Demi Moore, Madonna ou, plus près de nous, Claire Chazal, Amanda Lear
ou Laurence Boccolini… Toutes vivent une relation amoureuse assumée
avec un homme beaucoup plus jeune qu’elles. Et elles ne sont pas les
seules, le nombre de femmes mariées à des hommes de cinq, dix ou quinze
ans leur cadet s’est multiplié ces dernières années. Une enquête de
l’Insee avance le chiffre de 10 % des femmes mariées.
Mais pour certaines, la question reste taboue : “Je n’aime pas
m’appesantir là-dessus, reconnaît Samira, j’ai l’impression que cela
pourrait alimenter les cancans à notre égard. J’ai même entendu des
ricanements étouffés à la cérémonie civile quand le maire a énoncé nos
dates de naissance.Pourtant, nos trois ans ne sont pas perceptibles, je
parais même plus jeune que lui, explique-t-elle, encore blessée...

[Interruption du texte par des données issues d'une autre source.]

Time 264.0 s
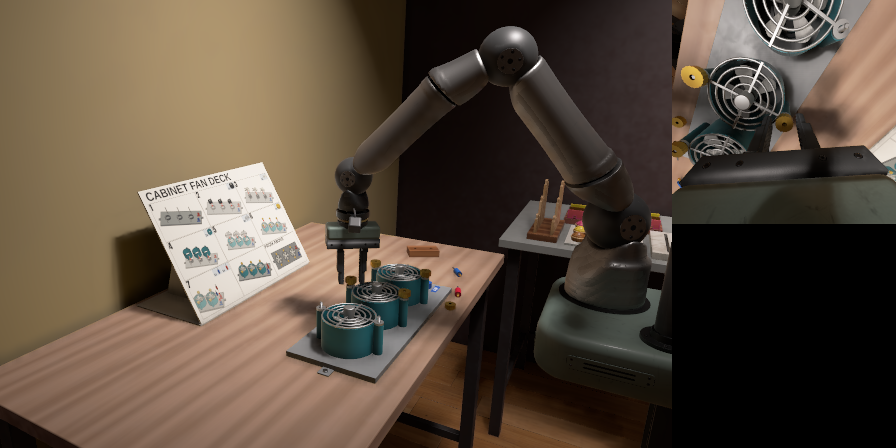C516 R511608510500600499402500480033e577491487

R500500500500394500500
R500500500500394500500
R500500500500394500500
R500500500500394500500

Au départ, d’ailleurs, Lotfi m’a menti sur son âge, pensant à juste
titre que s’il avouait ses 22 ans, je ne m’intéresserais pas à lui. En
fait, je n’avais pas de préjugés sur la différence d’âge, mais je
croyais qu’à 22 ans, on pensait plus au butinage qu’au mariage. Et que
moi, je recherchais un mari, pas un petit ami.”...
C’est devant les préjugés de sa famille que Samira prend conscience
des difficultés à venir : “Mes parents craignaient les réactions de
notre entourage. J’ai compris que si eux réagissaient ainsi, ce n’était
pas gagné du côté de ma belle-famille
La peur du qu'en-dira-t-on:
Une prédiction qui se réalise à son corps défendant. Sa future
belle-mère est catégorique ; ce mariage, s’il est maintenu, se fera sans
sa bénédiction, car elle ne tient pas à être la risée de ses amies. Une
menace qui retarde les préparatifs de la noce et oblige les deux
tourtereaux à patienter une année de plus. “On pensait qu’elle finirait
par entendre raison, surtout que tout le monde louait la maturité de son
fils, sérieux, travailleur, et qu’on disait autant de bien de moi”,
poursuit la jeune femme.
C’est grâce au soutien de son futur beau-père que la situation se
dénouera : “J’avais de bons rapports avec lui, et comme il est très
pieux, il ne cessait de citer l’exemple du prophète Mohammed qui était
bien plus jeune que son épouse Khadija. A ses yeux, c’était un obstacle
futile, surtout que je remplissais tous les autres critères
indispensables : musulmane, maghrébine, sérieuse”, explique-t-elle.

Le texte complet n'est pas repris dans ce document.